I was shocked recently when asked that simple question, Whose mask would you put on first if a plane was going down, yours or your daughters, to answer without hesitation my daughters. It is a cliche but a telling cliche.

It becomes a habit to think of others before ourselves. Not in some kind of angelic, saintly way but as ritualised behaviour often accompanied by, said with a hint of shame, resentment. It can be annoying, irritating and frustrating to be seen as somehow better than others, more rounded, more able, when actually what we often feel is overwhelmed by sadness and fear. The sadness that it has always been this way and always will be, and the fear that we may be unable to continue both emotionally and physically because the tank is empty.

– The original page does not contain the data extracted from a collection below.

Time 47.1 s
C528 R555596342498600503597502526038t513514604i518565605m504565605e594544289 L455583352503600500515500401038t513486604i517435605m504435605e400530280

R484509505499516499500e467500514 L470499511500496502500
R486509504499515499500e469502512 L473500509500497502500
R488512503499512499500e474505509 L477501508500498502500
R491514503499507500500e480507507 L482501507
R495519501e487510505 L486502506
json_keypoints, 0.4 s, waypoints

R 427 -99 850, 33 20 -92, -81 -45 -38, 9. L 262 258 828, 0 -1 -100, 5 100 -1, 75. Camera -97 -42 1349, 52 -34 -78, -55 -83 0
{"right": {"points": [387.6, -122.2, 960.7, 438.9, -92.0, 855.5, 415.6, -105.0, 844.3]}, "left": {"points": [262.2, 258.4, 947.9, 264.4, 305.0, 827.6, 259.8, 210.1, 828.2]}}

It is an essential truth that carers need to look after ourselves but it is not something that always comes easily. Many carers have to be given permission to do this, convinced that essence of you is caring for others and time spent not doing this is indulgent, wasteful and frankly flaky.

Yesterday in a yoga class we were working towards an arm balancing pose, astavakrasana, when I ended up in a crumpled but smiling heap, not quite the desired effect and luckily no accompanying photo. The lovely, downtoearth yoga teacher explained that the pose was like dealing with a difficult person. You do not try to address all the difficulties at once, you take them small step by small step and eventually you may have a better relationship  with that person.

This is the same for carers. You cannot expect to make peace with the enormous and life shattering change that is being a carer in one step. You cannot learn to look after yourself overnight after years of neglect, but you begin to build small moments when you find yourself again. Mine are often found on the yoga mat, where do you find yours?